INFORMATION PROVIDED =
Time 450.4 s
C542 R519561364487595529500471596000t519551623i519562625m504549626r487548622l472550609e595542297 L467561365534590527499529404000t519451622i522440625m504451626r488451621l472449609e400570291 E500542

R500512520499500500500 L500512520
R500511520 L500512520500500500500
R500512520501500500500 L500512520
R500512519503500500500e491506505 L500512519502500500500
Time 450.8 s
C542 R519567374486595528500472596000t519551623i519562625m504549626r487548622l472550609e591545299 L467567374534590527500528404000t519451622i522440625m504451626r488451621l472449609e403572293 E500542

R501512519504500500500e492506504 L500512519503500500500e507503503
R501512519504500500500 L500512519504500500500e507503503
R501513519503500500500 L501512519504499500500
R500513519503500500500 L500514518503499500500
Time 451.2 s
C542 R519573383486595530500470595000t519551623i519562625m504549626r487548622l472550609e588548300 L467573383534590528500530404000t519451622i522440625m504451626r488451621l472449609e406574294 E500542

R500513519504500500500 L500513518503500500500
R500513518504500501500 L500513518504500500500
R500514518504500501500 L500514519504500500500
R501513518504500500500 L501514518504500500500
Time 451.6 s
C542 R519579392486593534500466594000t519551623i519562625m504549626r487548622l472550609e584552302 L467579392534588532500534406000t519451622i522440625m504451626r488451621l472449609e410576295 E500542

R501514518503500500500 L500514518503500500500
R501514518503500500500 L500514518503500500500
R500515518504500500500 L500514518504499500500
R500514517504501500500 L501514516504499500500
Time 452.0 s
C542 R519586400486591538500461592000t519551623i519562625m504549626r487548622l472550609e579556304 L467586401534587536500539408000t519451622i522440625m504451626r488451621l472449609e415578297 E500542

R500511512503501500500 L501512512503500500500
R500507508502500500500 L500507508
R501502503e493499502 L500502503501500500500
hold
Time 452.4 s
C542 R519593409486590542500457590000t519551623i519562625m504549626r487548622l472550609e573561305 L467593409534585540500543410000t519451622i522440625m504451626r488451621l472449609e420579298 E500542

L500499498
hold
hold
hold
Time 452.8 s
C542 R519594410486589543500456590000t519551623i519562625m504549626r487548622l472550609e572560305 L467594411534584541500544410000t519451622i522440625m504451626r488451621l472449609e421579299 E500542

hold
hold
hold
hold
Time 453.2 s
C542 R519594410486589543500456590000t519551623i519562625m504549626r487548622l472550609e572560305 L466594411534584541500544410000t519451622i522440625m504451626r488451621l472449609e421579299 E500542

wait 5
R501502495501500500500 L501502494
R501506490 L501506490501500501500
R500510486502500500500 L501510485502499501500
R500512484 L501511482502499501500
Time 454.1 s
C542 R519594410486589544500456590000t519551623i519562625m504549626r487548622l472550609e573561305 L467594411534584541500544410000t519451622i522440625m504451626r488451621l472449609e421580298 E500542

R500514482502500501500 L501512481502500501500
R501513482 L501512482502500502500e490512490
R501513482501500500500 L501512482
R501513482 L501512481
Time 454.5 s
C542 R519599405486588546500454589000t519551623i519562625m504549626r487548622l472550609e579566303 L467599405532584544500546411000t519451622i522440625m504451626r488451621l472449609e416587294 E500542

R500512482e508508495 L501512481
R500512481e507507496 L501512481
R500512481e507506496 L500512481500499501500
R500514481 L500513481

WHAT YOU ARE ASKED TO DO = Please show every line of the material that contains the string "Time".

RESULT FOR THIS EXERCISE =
Time 450.4 s
Time 450.8 s
Time 451.2 s
Time 451.6 s
Time 452.0 s
Time 452.4 s
Time 452.8 s
Time 453.2 s
Time 454.1 s
Time 454.5 s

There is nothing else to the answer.